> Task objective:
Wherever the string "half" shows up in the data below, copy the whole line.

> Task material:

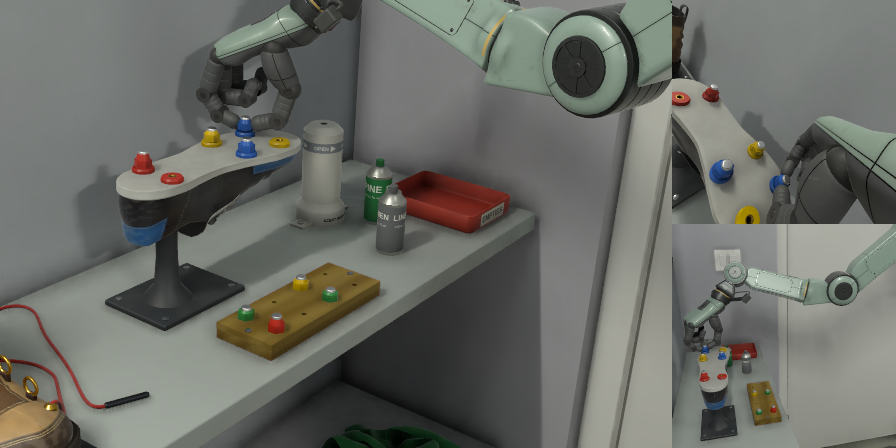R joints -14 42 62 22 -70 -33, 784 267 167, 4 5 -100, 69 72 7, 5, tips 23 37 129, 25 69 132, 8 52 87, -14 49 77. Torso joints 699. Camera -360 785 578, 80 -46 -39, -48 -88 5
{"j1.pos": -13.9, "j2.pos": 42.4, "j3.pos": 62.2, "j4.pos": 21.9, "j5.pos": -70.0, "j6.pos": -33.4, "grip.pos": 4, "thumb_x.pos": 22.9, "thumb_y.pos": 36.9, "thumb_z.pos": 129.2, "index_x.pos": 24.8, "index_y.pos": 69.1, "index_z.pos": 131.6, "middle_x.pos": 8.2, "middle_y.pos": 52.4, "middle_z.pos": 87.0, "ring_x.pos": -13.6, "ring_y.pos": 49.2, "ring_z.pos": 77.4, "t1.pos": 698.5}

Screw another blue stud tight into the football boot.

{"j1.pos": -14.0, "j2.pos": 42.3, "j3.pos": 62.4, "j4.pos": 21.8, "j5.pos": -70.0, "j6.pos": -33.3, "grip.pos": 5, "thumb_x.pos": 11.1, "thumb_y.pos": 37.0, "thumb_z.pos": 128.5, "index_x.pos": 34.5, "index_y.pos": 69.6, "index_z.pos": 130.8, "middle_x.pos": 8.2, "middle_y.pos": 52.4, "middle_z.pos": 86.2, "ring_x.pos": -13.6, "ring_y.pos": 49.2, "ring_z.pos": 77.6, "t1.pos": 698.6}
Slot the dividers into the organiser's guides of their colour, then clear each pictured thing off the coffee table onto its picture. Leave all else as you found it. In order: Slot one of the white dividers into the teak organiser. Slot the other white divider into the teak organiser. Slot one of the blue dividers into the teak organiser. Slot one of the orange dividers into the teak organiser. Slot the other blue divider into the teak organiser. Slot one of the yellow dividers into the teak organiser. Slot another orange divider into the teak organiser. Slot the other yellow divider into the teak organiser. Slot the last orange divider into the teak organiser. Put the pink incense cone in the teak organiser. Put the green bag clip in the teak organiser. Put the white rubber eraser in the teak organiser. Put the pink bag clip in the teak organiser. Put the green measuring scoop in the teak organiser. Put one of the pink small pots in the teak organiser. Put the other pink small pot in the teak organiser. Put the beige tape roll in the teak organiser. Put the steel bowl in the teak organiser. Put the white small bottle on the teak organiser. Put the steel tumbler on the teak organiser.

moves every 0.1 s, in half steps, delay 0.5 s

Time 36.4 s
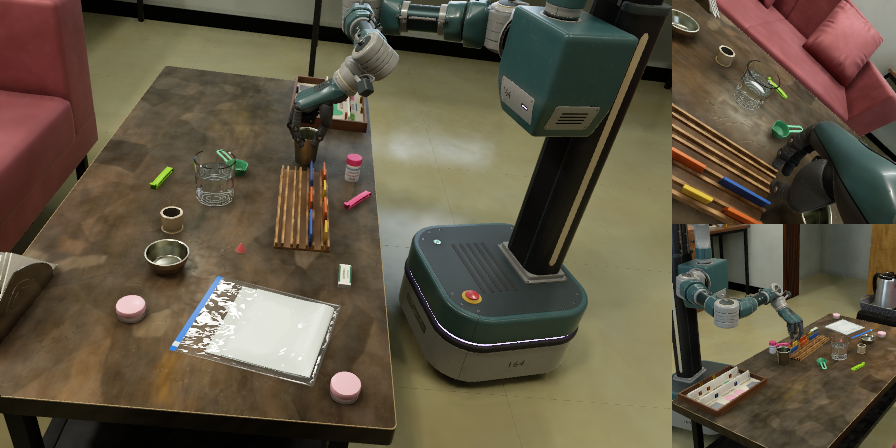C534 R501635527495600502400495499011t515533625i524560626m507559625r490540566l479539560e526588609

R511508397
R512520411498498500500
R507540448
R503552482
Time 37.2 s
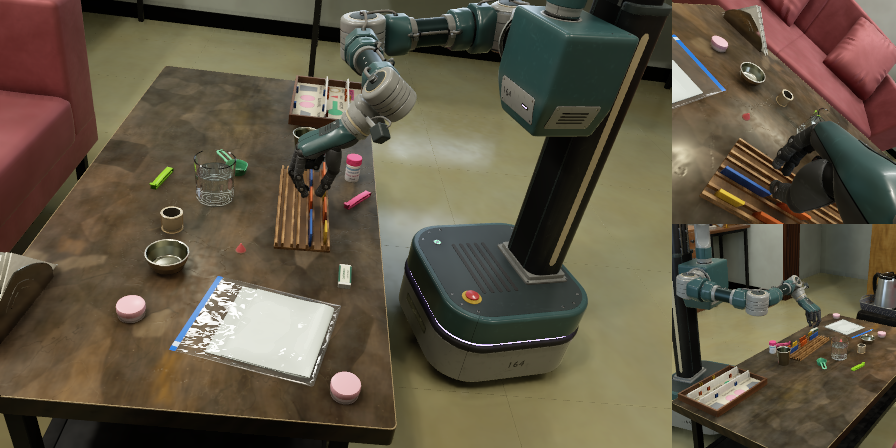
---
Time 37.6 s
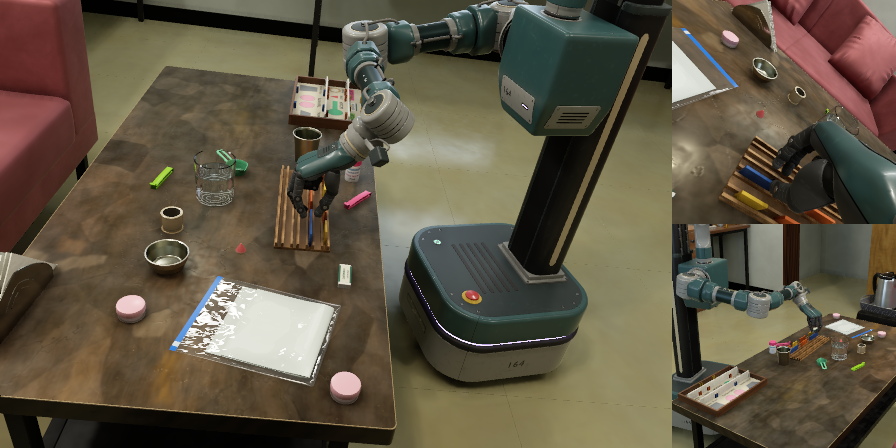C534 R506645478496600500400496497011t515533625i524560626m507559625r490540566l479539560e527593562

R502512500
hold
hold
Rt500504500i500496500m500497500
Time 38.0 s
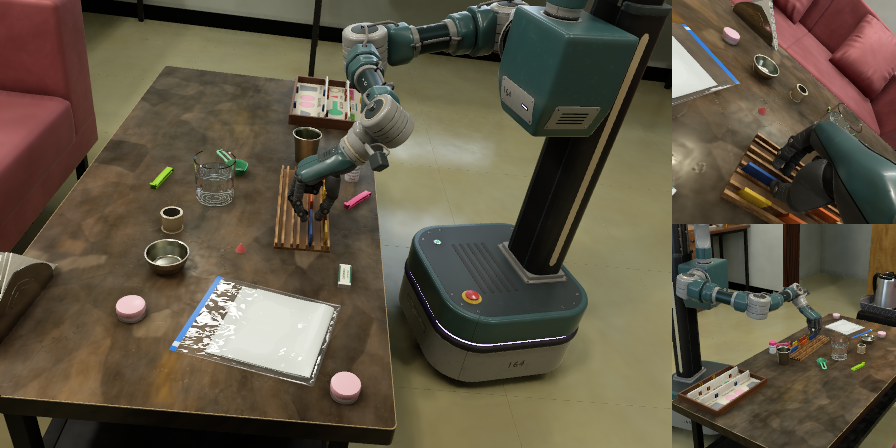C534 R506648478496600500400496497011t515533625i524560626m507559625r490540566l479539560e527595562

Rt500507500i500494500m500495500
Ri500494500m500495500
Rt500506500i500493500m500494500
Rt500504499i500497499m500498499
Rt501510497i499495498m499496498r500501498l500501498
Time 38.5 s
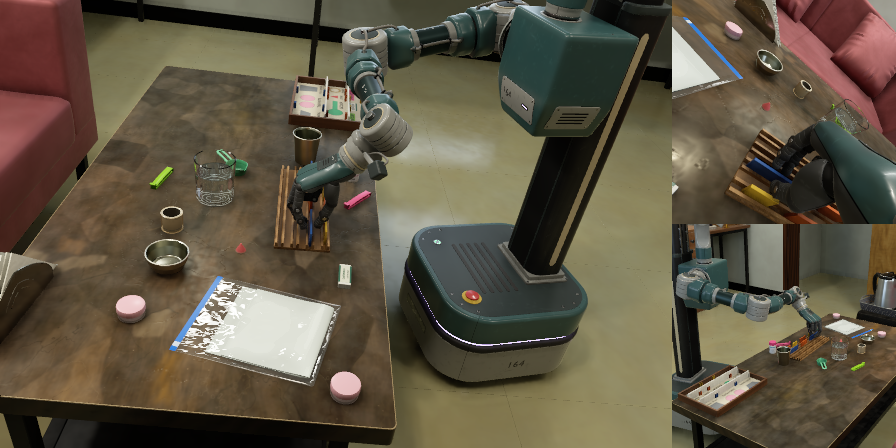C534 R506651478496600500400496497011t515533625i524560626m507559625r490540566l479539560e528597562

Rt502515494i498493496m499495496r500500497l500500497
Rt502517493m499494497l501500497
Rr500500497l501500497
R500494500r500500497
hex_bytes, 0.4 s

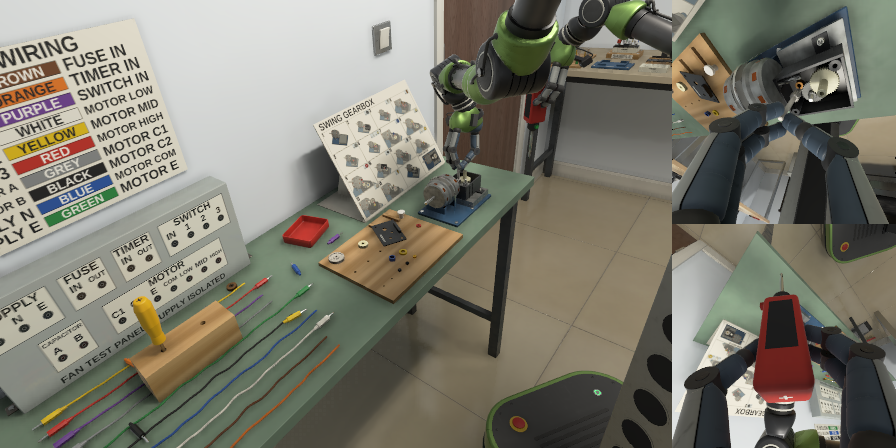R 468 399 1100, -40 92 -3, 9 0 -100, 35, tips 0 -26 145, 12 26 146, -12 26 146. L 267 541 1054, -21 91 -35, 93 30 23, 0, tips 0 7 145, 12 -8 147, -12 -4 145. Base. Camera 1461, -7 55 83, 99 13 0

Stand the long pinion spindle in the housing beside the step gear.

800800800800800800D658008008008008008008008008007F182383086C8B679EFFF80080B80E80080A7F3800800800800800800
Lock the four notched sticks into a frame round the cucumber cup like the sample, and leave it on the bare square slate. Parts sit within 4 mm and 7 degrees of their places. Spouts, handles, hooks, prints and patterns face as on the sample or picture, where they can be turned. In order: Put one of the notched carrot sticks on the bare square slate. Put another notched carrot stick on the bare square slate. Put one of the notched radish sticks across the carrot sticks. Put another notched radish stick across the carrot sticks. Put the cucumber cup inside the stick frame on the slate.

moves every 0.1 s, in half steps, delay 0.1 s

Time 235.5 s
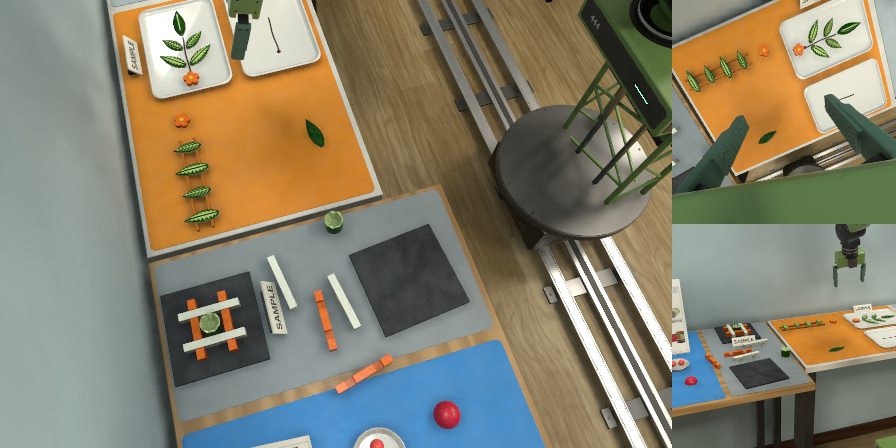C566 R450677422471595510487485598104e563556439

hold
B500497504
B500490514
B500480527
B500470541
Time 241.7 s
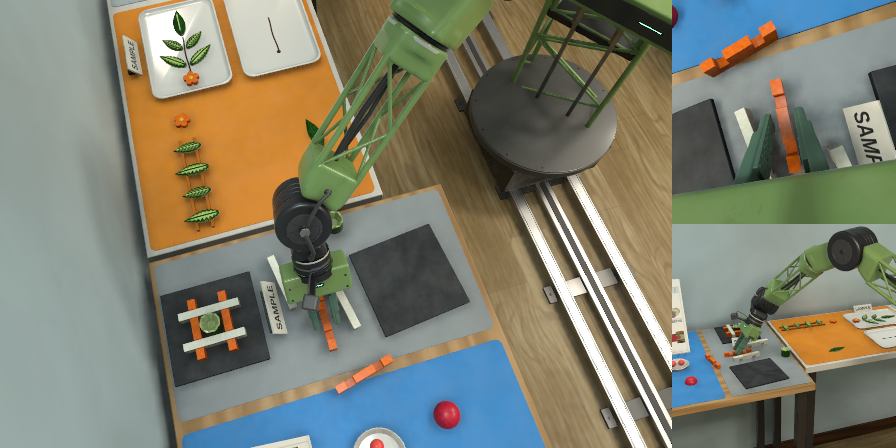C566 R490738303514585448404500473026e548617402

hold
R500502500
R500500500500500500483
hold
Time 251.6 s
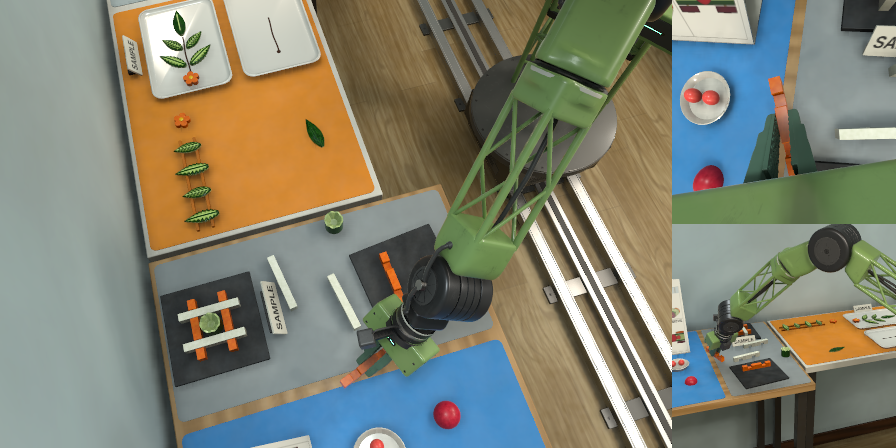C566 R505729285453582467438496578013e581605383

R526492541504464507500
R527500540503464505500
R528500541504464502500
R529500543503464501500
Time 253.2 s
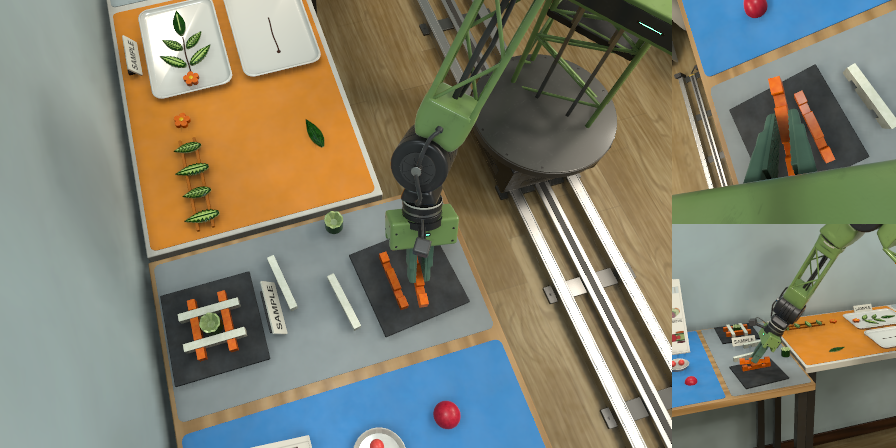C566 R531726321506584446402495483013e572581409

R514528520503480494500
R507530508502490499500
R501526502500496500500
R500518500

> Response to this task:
moves every 0.1 s, in half steps, delay 0.5 s
moves every 0.1 s, in half steps, delay 0.1 s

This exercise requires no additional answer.